17. Background agent pane

Create apps/web/src/components/BackgroundAgentPane.tsx:

  • New pane type showing running, completed, and failed background subagents
  • Each entry: agent name/description, status badge, duration (elapsed or total), progress indicator
  • Running entries: progress bar (if available), cancel button
  • Completed entries: "View Result" action that opens a modal or inline view with the full output
  • Failed entries: error message, "Retry" action
  • Badge counter on pane tab showing number of running tasks
  • Poll status every 2s for running entries, stop polling on completion
  • Register in pane registry alongside existing pane types Verification: Background pane shows spawning tasks as "pending", transitioning to "running", then "completed"/"failed". "View Result" shows the full output. Badge counter reflects active running tasks.

Phase 5: Multi-modal + Cache Shape (4 tasks)

18. Multi-modal attachment pipeline

Add file upload support:

  • Accept file uploads via drag-drop or file picker in the message input area
  • Store uploaded files on tmpfs (/tmp/boocode-uploads/ by default, configurable via UPLOAD_DIR)
  • Reference attachments in message row via message_parts with type='image' and a url pointing to the tmpfs path
  • Forward to DeepSeek API: encode image as base64 data URI, send as multimodal content part in the user message
  • Supported formats: png, jpg, jpeg, gif, webp
  • Size limit: 20MB default, configurable via MAX_ATTACHMENT_SIZE_MB env var
  • Server-side cleanup: delete tmpfs files after message is fully processed or on a periodic sweep Verification: Uploading an image creates a file on tmpfs and a referenced message_parts row. DeepSeek API call includes the image as a base64 content part. Error on files over size limit.

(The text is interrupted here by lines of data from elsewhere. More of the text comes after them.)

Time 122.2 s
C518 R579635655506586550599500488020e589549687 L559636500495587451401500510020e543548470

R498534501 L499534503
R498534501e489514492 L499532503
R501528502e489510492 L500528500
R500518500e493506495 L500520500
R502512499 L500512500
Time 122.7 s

19. Image render in message bubble

Update message rendering in apps/web/src/components/MessageBubble.tsx:

  • Detect message_parts with type='image' in the message content
  • Render attached images inline in the chat bubble, below the text content
  • Thumbnail: max 300px wide, aspect-ratio preserved, rounded corners
  • Lightbox: clicking the thumbnail opens a full-size overlay with close button
  • Loading state: skeleton placeholder while image loads from tmpfs URL
  • Error state: broken image placeholder with retry option
  • Clean layout: images displayed in a grid (1-2 columns depending on count) Verification: Chat messages with image attachments render inline thumbnails. Clicking opens lightbox. Large images are thumbnailed. Broken images show error state.

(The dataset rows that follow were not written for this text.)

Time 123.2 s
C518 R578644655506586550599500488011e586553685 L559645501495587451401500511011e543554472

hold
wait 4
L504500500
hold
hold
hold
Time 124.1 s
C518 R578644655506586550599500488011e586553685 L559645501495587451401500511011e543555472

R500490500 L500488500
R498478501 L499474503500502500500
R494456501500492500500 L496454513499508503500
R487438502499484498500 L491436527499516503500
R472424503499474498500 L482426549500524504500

20. Cache shape telemetry data pipeline

Extract and store cache metrics:

  • In the DeepSeek provider response handler, extract prompt_cache_hit_tokens and prompt_cache_miss_tokens from the API response metadata
  • Break down cache segments: system prompt tokens, tool schema tokens, conversation history tokens (approximate by measuring each segment length)
  • Store cache metrics in tool_traces.cache_tokens column (already created in Phase 1)
  • Optionally create a cache_stats table for per-segment breakdown: {turn_id, segment_name, hit_tokens, miss_tokens}
  • Expose via existing traces API (cache fields already part of the Trace schema) Verification: After a DeepSeek call, tool_traces row has cache_tokens populated. Cache segment breakdown is available when querying traces.

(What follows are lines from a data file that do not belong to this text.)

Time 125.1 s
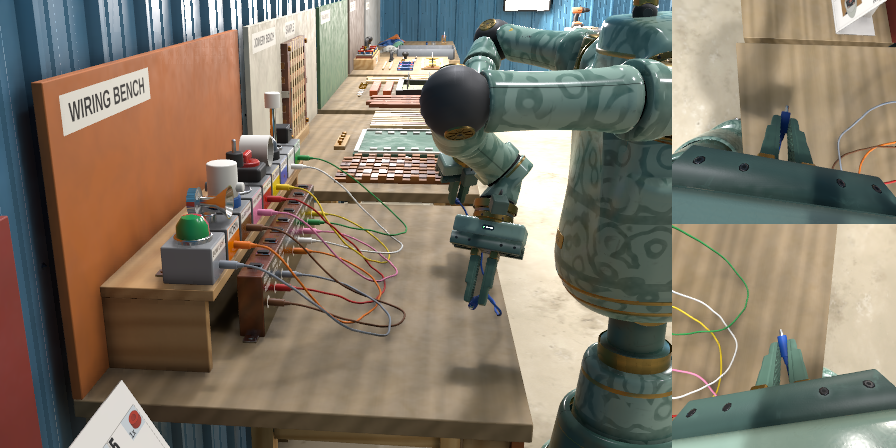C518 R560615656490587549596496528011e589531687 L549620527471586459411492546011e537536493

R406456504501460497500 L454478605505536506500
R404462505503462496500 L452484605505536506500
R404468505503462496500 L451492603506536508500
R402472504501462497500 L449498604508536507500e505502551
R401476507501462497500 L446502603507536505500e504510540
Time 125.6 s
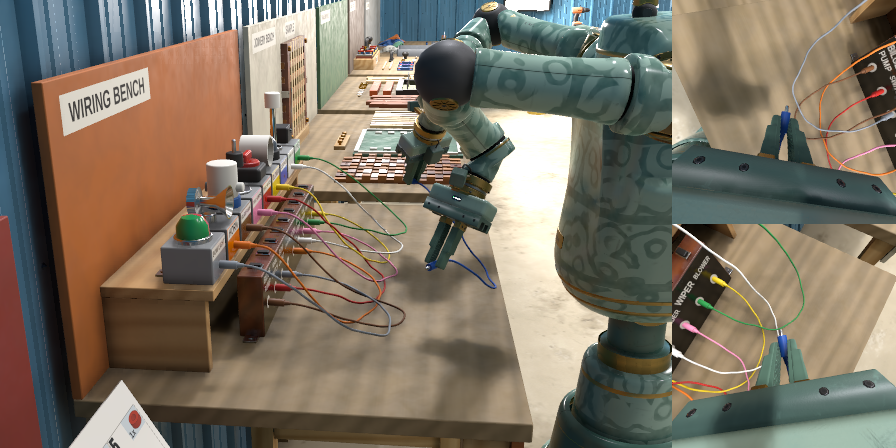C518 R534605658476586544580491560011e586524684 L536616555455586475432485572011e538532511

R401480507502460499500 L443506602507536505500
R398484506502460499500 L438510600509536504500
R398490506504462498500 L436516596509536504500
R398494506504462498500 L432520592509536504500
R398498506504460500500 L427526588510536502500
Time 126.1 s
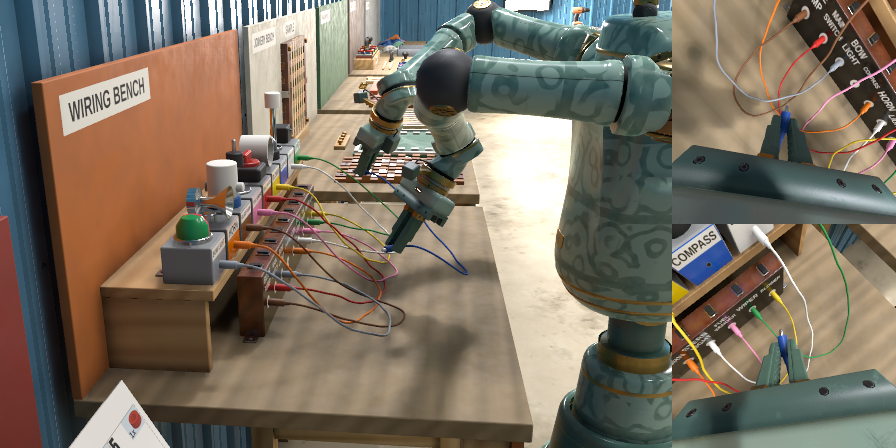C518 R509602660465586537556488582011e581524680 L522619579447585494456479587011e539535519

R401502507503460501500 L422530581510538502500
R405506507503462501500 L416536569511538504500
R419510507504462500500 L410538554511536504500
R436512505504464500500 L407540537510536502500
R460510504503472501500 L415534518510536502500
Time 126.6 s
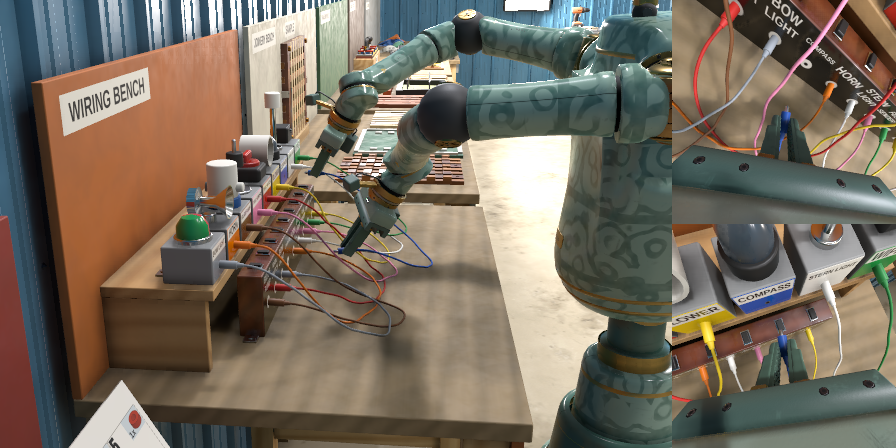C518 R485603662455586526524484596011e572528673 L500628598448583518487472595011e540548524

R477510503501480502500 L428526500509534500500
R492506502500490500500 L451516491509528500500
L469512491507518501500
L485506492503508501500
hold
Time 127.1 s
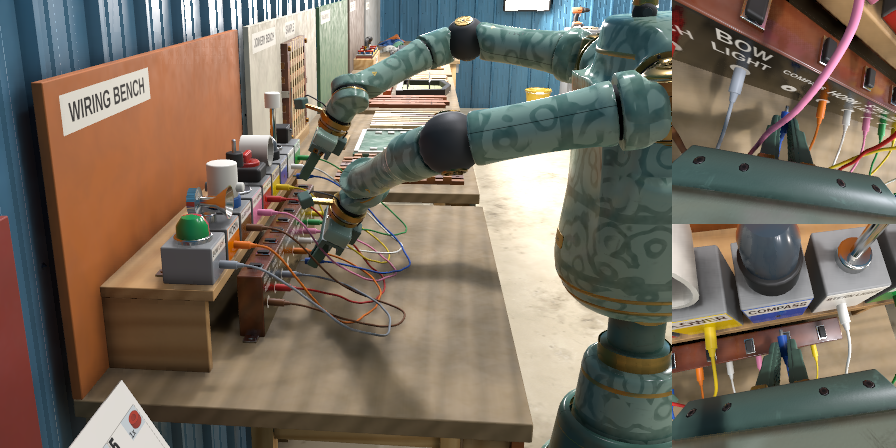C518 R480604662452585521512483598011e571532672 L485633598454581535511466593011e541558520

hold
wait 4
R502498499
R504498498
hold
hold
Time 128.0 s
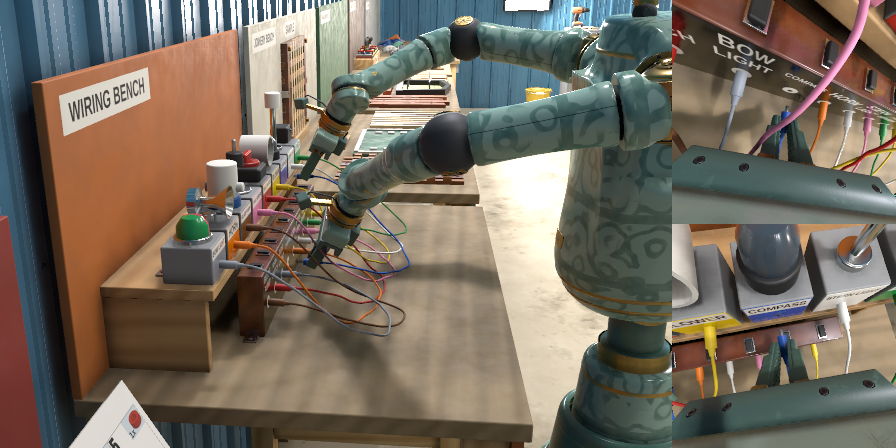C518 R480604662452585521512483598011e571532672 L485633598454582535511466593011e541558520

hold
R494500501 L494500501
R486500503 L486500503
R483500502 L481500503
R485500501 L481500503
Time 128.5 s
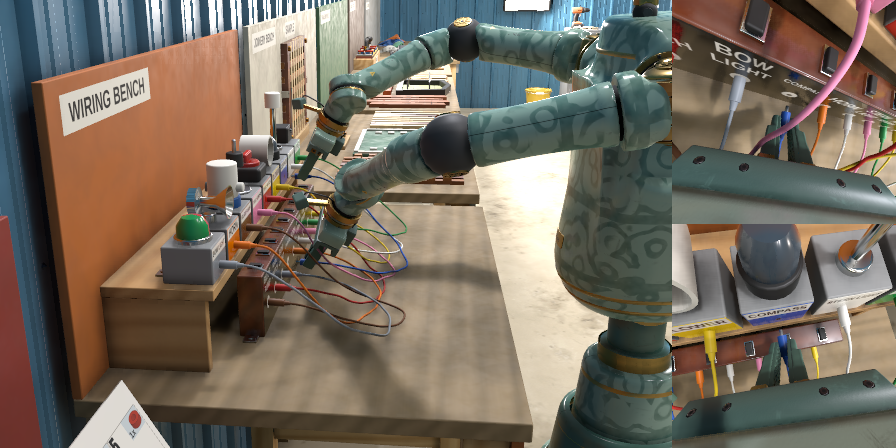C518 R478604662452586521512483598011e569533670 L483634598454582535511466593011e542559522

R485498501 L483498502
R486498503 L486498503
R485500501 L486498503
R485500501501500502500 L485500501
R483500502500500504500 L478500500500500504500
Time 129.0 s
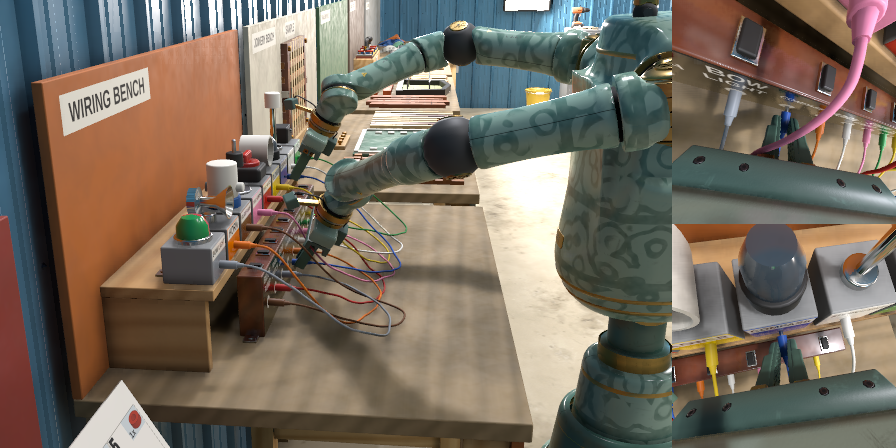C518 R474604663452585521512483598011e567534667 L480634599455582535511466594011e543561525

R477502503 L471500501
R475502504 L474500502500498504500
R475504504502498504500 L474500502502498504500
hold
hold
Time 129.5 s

21. Cache shape visualization in trace viewer

Update the TraceViewer component with cache metrics:

  • Per-turn cache hit bar: horizontal stacked bar showing cached (green) vs non-cached (gray) tokens
  • Hit rate percentage displayed as a badge next to token count
  • Cumulative cache hit rate in the session footer: "Cache hit rate: 67% (45K/67K tokens)"
  • Color coding: green ≥60%, yellow 30-59%, red <30%
  • Tooltip on hover showing segment breakdown if available
  • Animate transitions when new trace data arrives Verification: Trace viewer shows cache hit/miss bars per turn. Cumulative rate in footer updates as new traces load. Color coding matches thresholds.